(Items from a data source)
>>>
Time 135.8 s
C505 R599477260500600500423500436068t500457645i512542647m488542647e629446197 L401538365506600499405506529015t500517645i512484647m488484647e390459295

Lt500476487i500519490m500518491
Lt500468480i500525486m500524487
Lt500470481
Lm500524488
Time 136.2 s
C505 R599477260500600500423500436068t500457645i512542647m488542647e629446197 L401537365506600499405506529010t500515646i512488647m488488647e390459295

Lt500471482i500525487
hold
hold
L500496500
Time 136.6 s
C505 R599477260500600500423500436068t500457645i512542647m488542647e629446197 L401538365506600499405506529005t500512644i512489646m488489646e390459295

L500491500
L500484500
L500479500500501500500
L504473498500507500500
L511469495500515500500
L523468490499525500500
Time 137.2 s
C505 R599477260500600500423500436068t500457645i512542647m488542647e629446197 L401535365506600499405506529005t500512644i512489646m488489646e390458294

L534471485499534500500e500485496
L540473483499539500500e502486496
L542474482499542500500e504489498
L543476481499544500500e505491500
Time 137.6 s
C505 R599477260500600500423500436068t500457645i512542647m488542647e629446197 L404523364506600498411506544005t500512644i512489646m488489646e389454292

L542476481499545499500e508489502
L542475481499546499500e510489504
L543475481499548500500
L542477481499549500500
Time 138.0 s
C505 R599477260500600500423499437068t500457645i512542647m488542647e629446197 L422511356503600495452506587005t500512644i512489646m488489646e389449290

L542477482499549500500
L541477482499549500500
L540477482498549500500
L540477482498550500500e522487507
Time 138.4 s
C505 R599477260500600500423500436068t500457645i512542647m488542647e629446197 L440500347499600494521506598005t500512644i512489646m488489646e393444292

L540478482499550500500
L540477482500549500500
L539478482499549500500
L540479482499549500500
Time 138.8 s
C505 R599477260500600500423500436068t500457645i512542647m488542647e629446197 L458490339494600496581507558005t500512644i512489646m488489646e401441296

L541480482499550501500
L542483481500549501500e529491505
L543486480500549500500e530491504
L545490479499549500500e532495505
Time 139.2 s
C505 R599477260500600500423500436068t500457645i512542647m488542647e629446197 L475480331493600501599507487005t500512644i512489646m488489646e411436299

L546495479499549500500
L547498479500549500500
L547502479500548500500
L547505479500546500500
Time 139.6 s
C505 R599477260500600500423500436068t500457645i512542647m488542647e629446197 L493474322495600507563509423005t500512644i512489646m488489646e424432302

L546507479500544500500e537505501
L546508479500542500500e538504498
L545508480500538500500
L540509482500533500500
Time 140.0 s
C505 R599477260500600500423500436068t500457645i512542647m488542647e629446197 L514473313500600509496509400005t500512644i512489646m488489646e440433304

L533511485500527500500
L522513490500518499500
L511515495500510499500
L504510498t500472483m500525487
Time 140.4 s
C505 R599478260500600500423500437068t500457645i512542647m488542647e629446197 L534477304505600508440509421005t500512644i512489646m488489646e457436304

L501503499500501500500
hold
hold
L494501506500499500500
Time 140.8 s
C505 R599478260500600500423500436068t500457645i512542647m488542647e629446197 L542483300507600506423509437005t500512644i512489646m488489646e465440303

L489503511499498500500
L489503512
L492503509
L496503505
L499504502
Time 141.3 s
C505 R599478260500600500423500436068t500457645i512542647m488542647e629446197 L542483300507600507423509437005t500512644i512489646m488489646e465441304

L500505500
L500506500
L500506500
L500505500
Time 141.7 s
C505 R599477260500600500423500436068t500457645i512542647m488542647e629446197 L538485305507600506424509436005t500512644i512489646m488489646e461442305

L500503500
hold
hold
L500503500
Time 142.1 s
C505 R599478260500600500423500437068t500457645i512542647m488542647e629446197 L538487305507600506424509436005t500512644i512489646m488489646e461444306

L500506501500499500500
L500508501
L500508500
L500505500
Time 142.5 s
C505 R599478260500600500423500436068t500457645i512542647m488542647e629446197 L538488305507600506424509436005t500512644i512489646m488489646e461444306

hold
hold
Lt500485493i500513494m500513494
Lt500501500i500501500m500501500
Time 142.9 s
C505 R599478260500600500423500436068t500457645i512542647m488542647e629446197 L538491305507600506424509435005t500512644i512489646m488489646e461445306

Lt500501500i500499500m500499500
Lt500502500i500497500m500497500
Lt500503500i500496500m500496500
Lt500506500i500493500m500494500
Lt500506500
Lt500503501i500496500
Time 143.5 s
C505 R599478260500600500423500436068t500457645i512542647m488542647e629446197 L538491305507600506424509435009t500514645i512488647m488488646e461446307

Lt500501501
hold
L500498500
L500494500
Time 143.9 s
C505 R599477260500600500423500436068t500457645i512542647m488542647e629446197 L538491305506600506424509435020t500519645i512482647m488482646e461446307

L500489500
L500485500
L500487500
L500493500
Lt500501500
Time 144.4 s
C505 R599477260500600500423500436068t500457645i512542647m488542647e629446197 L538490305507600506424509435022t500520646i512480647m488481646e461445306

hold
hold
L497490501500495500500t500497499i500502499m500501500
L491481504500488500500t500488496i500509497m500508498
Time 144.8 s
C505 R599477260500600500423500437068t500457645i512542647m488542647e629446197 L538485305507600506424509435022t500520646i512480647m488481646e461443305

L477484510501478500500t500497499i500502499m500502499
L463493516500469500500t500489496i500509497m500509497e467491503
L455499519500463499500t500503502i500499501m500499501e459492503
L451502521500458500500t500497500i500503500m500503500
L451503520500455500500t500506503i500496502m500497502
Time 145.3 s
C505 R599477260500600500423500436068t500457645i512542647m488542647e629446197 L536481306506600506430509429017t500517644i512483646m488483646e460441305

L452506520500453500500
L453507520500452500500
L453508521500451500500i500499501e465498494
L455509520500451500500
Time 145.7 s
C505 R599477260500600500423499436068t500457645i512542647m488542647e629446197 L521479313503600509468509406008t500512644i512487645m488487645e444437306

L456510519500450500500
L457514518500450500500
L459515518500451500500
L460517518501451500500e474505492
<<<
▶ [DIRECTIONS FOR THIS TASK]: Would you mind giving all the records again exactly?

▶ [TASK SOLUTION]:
Time 135.8 s
C505 R599477260500600500423500436068t500457645i512542647m488542647e629446197 L401538365506600499405506529015t500517645i512484647m488484647e390459295

Lt500476487i500519490m500518491
Lt500468480i500525486m500524487
Lt500470481
Lm500524488
Time 136.2 s
C505 R599477260500600500423500436068t500457645i512542647m488542647e629446197 L401537365506600499405506529010t500515646i512488647m488488647e390459295

Lt500471482i500525487
hold
hold
L500496500
Time 136.6 s
C505 R599477260500600500423500436068t500457645i512542647m488542647e629446197 L401538365506600499405506529005t500512644i512489646m488489646e390459295

L500491500
L500484500
L500479500500501500500
L504473498500507500500
L511469495500515500500
L523468490499525500500
Time 137.2 s
C505 R599477260500600500423500436068t500457645i512542647m488542647e629446197 L401535365506600499405506529005t500512644i512489646m488489646e390458294

L534471485499534500500e500485496
L540473483499539500500e502486496
L542474482499542500500e504489498
L543476481499544500500e505491500
Time 137.6 s
C505 R599477260500600500423500436068t500457645i512542647m488542647e629446197 L404523364506600498411506544005t500512644i512489646m488489646e389454292

L542476481499545499500e508489502
L542475481499546499500e510489504
L543475481499548500500
L542477481499549500500
Time 138.0 s
C505 R599477260500600500423499437068t500457645i512542647m488542647e629446197 L422511356503600495452506587005t500512644i512489646m488489646e389449290

L542477482499549500500
L541477482499549500500
L540477482498549500500
L540477482498550500500e522487507
Time 138.4 s
C505 R599477260500600500423500436068t500457645i512542647m488542647e629446197 L440500347499600494521506598005t500512644i512489646m488489646e393444292

L540478482499550500500
L540477482500549500500
L539478482499549500500
L540479482499549500500
Time 138.8 s
C505 R599477260500600500423500436068t500457645i512542647m488542647e629446197 L458490339494600496581507558005t500512644i512489646m488489646e401441296

L541480482499550501500
L542483481500549501500e529491505
L543486480500549500500e530491504
L545490479499549500500e532495505
Time 139.2 s
C505 R599477260500600500423500436068t500457645i512542647m488542647e629446197 L475480331493600501599507487005t500512644i512489646m488489646e411436299

L546495479499549500500
L547498479500549500500
L547502479500548500500
L547505479500546500500
Time 139.6 s
C505 R599477260500600500423500436068t500457645i512542647m488542647e629446197 L493474322495600507563509423005t500512644i512489646m488489646e424432302

L546507479500544500500e537505501
L546508479500542500500e538504498
L545508480500538500500
L540509482500533500500
Time 140.0 s
C505 R599477260500600500423500436068t500457645i512542647m488542647e629446197 L514473313500600509496509400005t500512644i512489646m488489646e440433304

L533511485500527500500
L522513490500518499500
L511515495500510499500
L504510498t500472483m500525487
Time 140.4 s
C505 R599478260500600500423500437068t500457645i512542647m488542647e629446197 L534477304505600508440509421005t500512644i512489646m488489646e457436304

L501503499500501500500
hold
hold
L494501506500499500500
Time 140.8 s
C505 R599478260500600500423500436068t500457645i512542647m488542647e629446197 L542483300507600506423509437005t500512644i512489646m488489646e465440303

L489503511499498500500
L489503512
L492503509
L496503505
L499504502
Time 141.3 s
C505 R599478260500600500423500436068t500457645i512542647m488542647e629446197 L542483300507600507423509437005t500512644i512489646m488489646e465441304

L500505500
L500506500
L500506500
L500505500
Time 141.7 s
C505 R599477260500600500423500436068t500457645i512542647m488542647e629446197 L538485305507600506424509436005t500512644i512489646m488489646e461442305

L500503500
hold
hold
L500503500
Time 142.1 s
C505 R599478260500600500423500437068t500457645i512542647m488542647e629446197 L538487305507600506424509436005t500512644i512489646m488489646e461444306

L500506501500499500500
L500508501
L500508500
L500505500
Time 142.5 s
C505 R599478260500600500423500436068t500457645i512542647m488542647e629446197 L538488305507600506424509436005t500512644i512489646m488489646e461444306

hold
hold
Lt500485493i500513494m500513494
Lt500501500i500501500m500501500
Time 142.9 s
C505 R599478260500600500423500436068t500457645i512542647m488542647e629446197 L538491305507600506424509435005t500512644i512489646m488489646e461445306

Lt500501500i500499500m500499500
Lt500502500i500497500m500497500
Lt500503500i500496500m500496500
Lt500506500i500493500m500494500
Lt500506500
Lt500503501i500496500
Time 143.5 s
C505 R599478260500600500423500436068t500457645i512542647m488542647e629446197 L538491305507600506424509435009t500514645i512488647m488488646e461446307

Lt500501501
hold
L500498500
L500494500
Time 143.9 s
C505 R599477260500600500423500436068t500457645i512542647m488542647e629446197 L538491305506600506424509435020t500519645i512482647m488482646e461446307

L500489500
L500485500
L500487500
L500493500
Lt500501500
Time 144.4 s
C505 R599477260500600500423500436068t500457645i512542647m488542647e629446197 L538490305507600506424509435022t500520646i512480647m488481646e461445306

hold
hold
L497490501500495500500t500497499i500502499m500501500
L491481504500488500500t500488496i500509497m500508498
Time 144.8 s
C505 R599477260500600500423500437068t500457645i512542647m488542647e629446197 L538485305507600506424509435022t500520646i512480647m488481646e461443305

L477484510501478500500t500497499i500502499m500502499
L463493516500469500500t500489496i500509497m500509497e467491503
L455499519500463499500t500503502i500499501m500499501e459492503
L451502521500458500500t500497500i500503500m500503500
L451503520500455500500t500506503i500496502m500497502
Time 145.3 s
C505 R599477260500600500423500436068t500457645i512542647m488542647e629446197 L536481306506600506430509429017t500517644i512483646m488483646e460441305

L452506520500453500500
L453507520500452500500
L453508521500451500500i500499501e465498494
L455509520500451500500
Time 145.7 s
C505 R599477260500600500423499436068t500457645i512542647m488542647e629446197 L521479313503600509468509406008t500512644i512487645m488487645e444437306

L456510519500450500500
L457514518500450500500
L459515518500451500500
L460517518501451500500e474505492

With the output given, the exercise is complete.